Toys safer this year, but some can still hurt children, consumer group warns

November 22, 1995|By SAN FRANCISCO CHRONICLE

While praising the toy industry for making safer products, consumer safety advocates warned yesterday that holiday shoppers should still be on the lookout for toys that can seriously injure children.

The federal Child Safety Protection Act of 1994, which took effect this year, imposed tougher labeling requirements for toys and raised the minimum size of small balls that could be sold for preschoolers' toys.

"Don't assume all toys are safe," warned Tom Fendley of the California Public Interest Research Group. For the ninth straight year, CALPIRG participated in a national toy safety survey, in which toys were bought at stores across the country and tested.

Although this year's list is shorter than in past years, it includes a sampling of 18 toys that pose choke hazards, contain dangerous substances or could poke an eye out.

"We find much improvement over previous years," said Mr. Fendley. "We've noted an increase in better labeling and in safer toys."

But at a news conference yesterday, CALPIRG showed off some widely available toys that remain dangerous, despite the new law.

For instance, the popular Sky Dancer doll -- which is labeled as being intended for children at least 5 years old -- could pose a projectile hazard. When someone pulls a string, the doll is launched from a base and travels at a pretty good speed.

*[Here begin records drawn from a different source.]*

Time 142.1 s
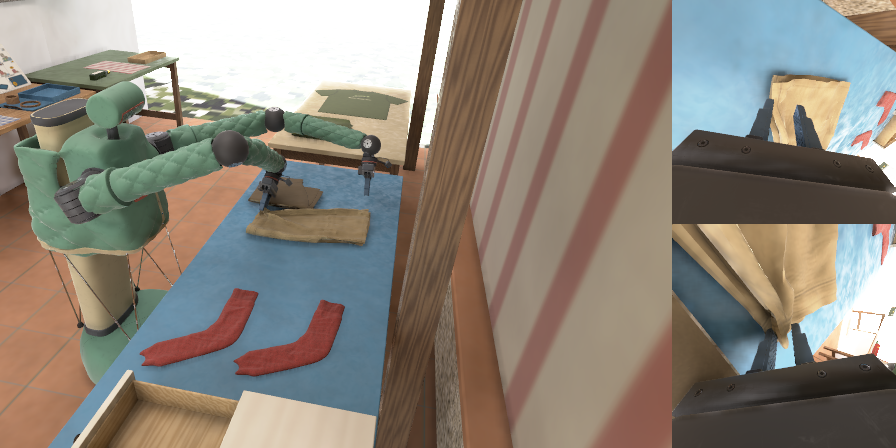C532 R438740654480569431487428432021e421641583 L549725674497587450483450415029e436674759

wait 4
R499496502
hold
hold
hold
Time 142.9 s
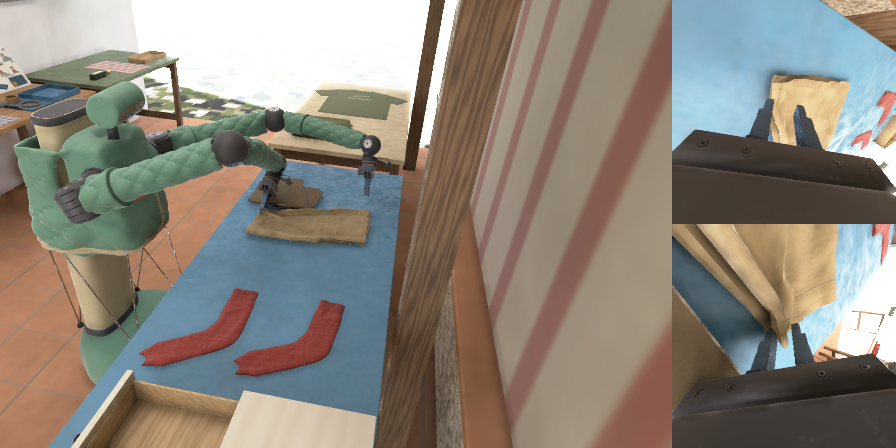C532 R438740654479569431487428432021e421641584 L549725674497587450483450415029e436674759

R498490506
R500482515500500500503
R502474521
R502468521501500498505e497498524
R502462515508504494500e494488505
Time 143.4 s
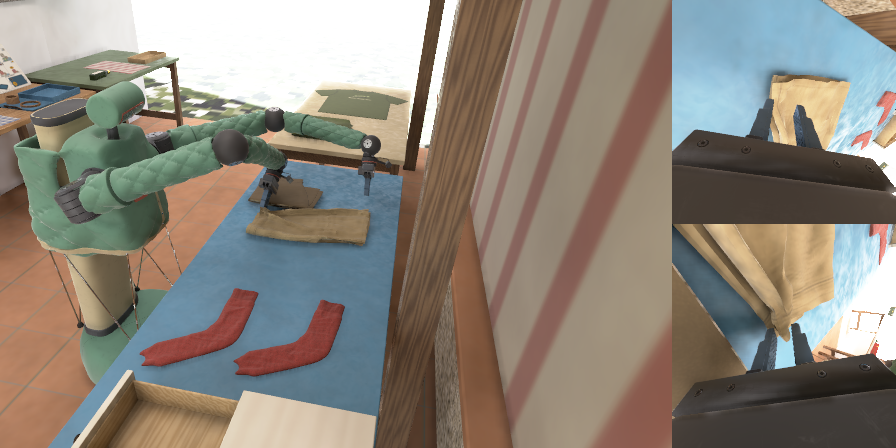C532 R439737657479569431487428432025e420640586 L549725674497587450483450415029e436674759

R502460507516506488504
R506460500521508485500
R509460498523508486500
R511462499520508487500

Then there are balloons emblazoned with the likeness of Barney, the TV dinosaur. Balloons are always a choke hazard, CALPIRG said, and they are even more dangerous when carrying a picture of a figure loved by little kids. "It is absolutely inappropriate to market balloons to toddlers with toddlers' icons like Barney on them," said CALPIRG's Chadd Deo.

Another popular toy is a train made by Brio of Sweden. It contains small parts that do not meet the new federal standard banning parts that fit into a 1 5/8 -inch "choke tube" in toys that have play value for 3-year-old children, CALPIRG said.

Another new rule bans round objects of less than 1 3/4 -inch diameter in toys for 3-year-olds. But such toys can still be found. For instance, Puppet Beads made in Thailand are strings of wooden objects that do not meet the standard.

In general, toy buyers should "shop around and ask questions," said Mr. Deo, and they should shy away from anything they think might be hazardous.